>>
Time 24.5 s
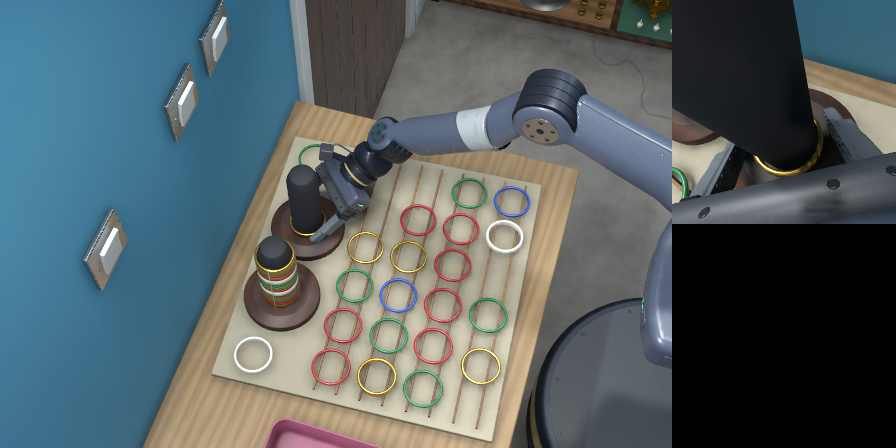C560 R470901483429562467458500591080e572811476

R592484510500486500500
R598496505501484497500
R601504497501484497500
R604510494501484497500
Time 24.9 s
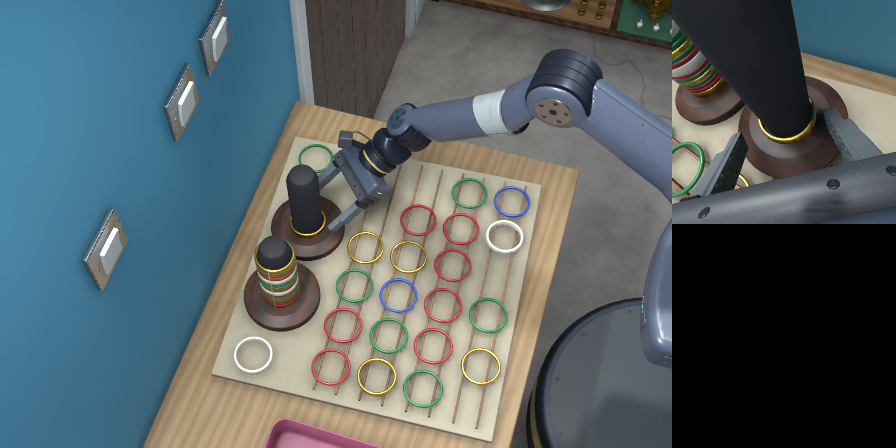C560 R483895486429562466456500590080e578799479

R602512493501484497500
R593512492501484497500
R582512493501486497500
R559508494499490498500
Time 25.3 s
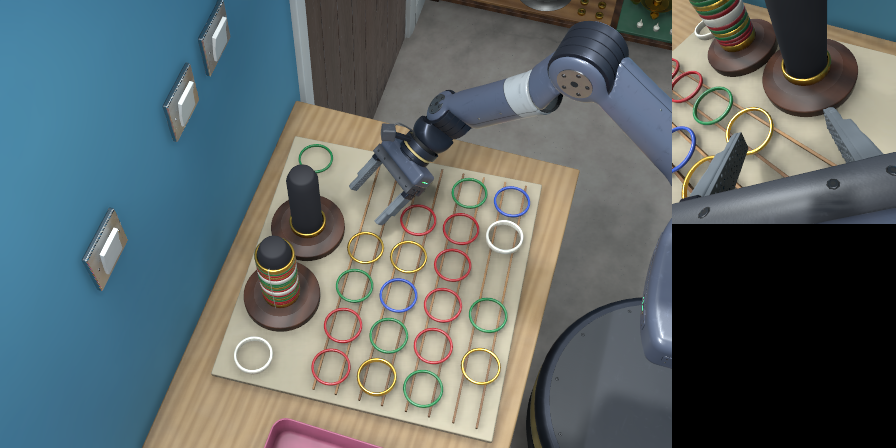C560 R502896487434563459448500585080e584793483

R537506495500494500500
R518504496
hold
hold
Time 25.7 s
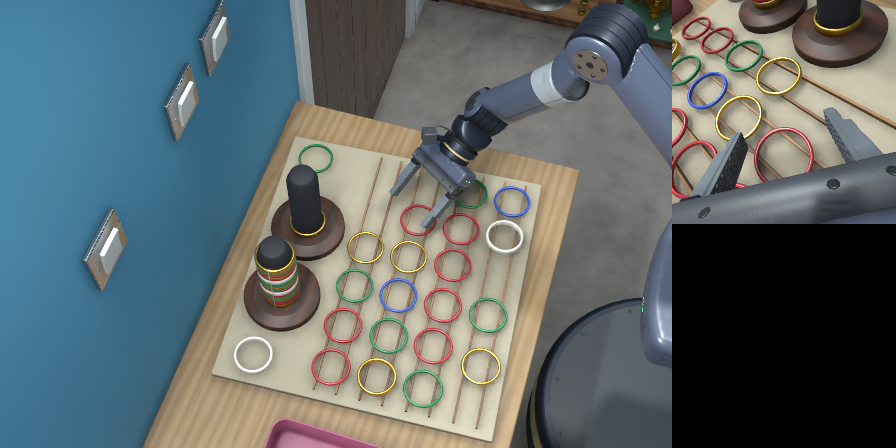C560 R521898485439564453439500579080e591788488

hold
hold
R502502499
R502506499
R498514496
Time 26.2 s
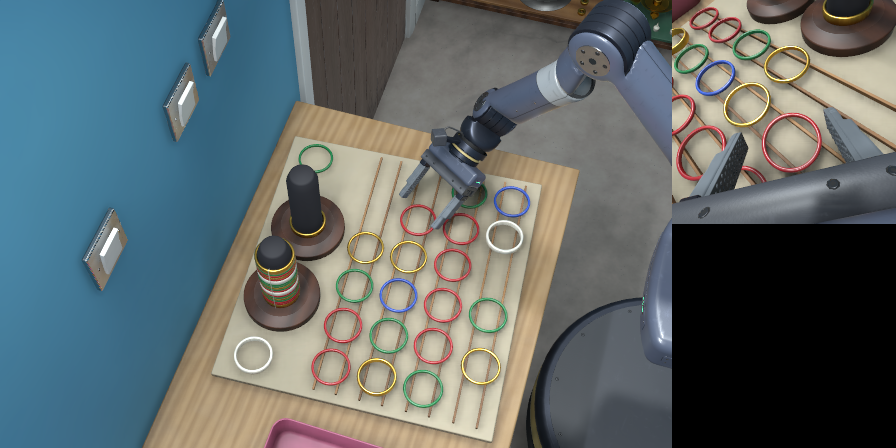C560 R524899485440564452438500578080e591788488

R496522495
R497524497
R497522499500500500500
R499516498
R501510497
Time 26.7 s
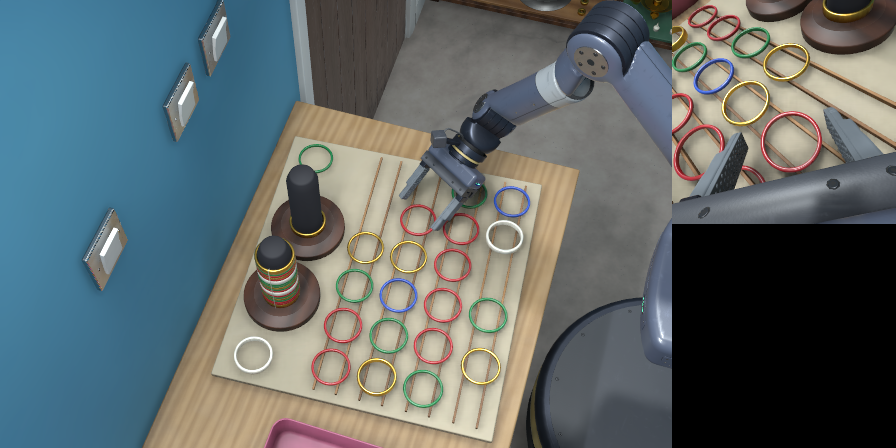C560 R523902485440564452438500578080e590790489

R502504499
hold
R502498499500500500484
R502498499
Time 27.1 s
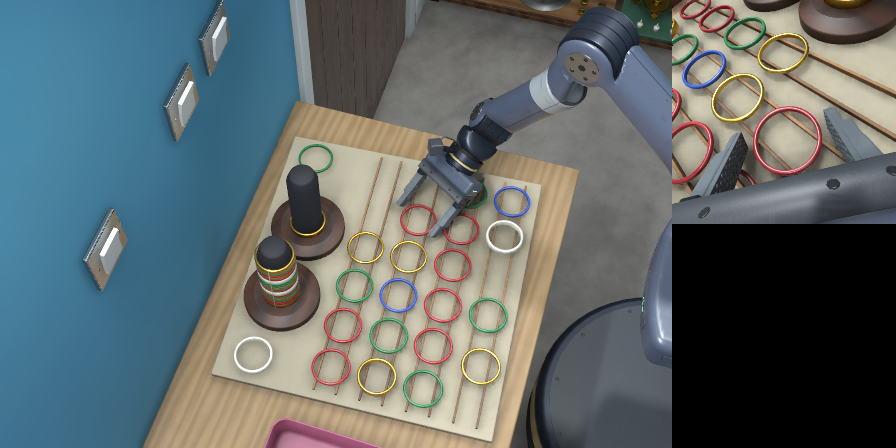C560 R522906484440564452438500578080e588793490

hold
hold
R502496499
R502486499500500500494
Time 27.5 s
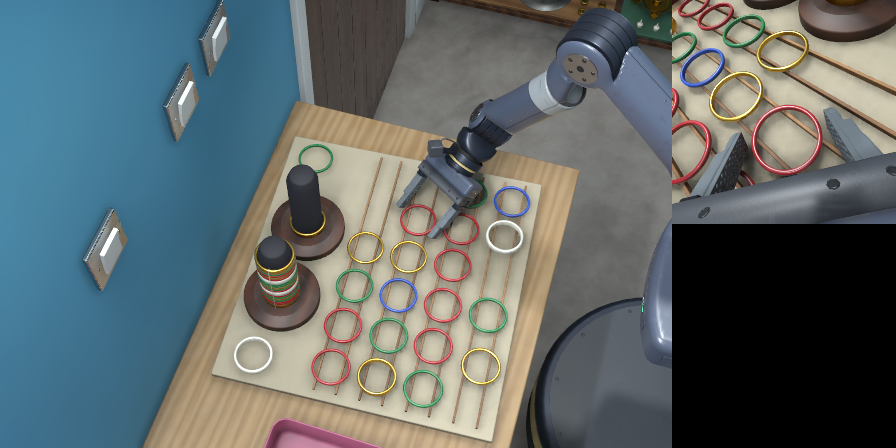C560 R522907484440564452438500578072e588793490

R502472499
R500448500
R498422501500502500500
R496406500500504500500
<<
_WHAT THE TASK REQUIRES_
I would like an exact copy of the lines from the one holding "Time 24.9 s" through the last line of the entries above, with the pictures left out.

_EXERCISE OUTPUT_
Time 24.9 s
C560 R483895486429562466456500590080e578799479

R602512493501484497500
R593512492501484497500
R582512493501486497500
R559508494499490498500
Time 25.3 s
C560 R502896487434563459448500585080e584793483

R537506495500494500500
R518504496
hold
hold
Time 25.7 s
C560 R521898485439564453439500579080e591788488

hold
hold
R502502499
R502506499
R498514496
Time 26.2 s
C560 R524899485440564452438500578080e591788488

R496522495
R497524497
R497522499500500500500
R499516498
R501510497
Time 26.7 s
C560 R523902485440564452438500578080e590790489

R502504499
hold
R502498499500500500484
R502498499
Time 27.1 s
C560 R522906484440564452438500578080e588793490

hold
hold
R502496499
R502486499500500500494
Time 27.5 s
C560 R522907484440564452438500578072e588793490

R502472499
R500448500
R498422501500502500500
R496406500500504500500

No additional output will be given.